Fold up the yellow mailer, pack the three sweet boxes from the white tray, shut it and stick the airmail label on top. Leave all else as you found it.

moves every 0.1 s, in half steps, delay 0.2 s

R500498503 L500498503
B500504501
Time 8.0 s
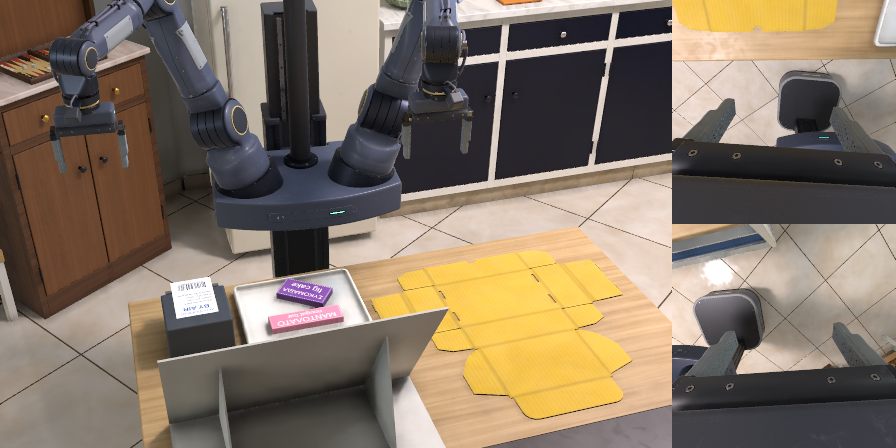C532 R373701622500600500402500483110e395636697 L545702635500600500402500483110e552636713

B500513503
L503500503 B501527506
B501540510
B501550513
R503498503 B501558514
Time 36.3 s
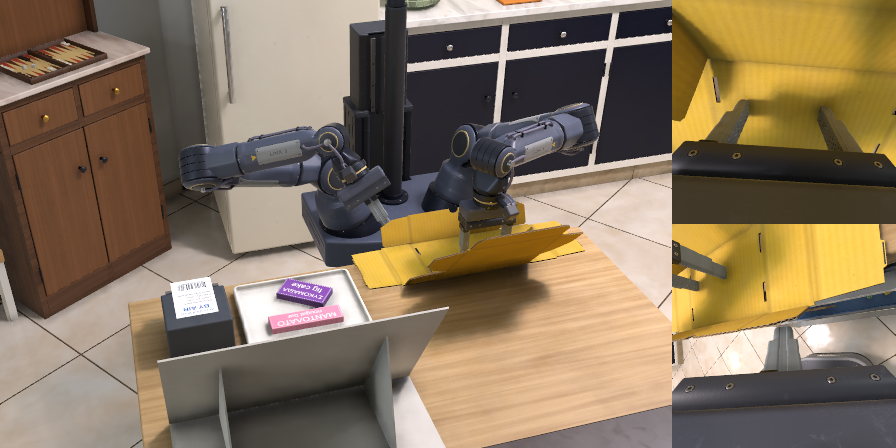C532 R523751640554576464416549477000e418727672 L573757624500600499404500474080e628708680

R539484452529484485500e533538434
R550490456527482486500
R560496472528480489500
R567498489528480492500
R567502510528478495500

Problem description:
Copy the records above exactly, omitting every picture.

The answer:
Fold up the yellow mailer, pack the three sweet boxes from the white tray, shut it and stick the airmail label on top. Leave all else as you found it.

moves every 0.1 s, in half steps, delay 0.2 s

R500498503 L500498503
B500504501
Time 8.0 s
C532 R373701622500600500402500483110e395636697 L545702635500600500402500483110e552636713

B500513503
L503500503 B501527506
B501540510
B501550513
R503498503 B501558514
Time 36.3 s
C532 R523751640554576464416549477000e418727672 L573757624500600499404500474080e628708680

R539484452529484485500e533538434
R550490456527482486500
R560496472528480489500
R567498489528480492500
R567502510528478495500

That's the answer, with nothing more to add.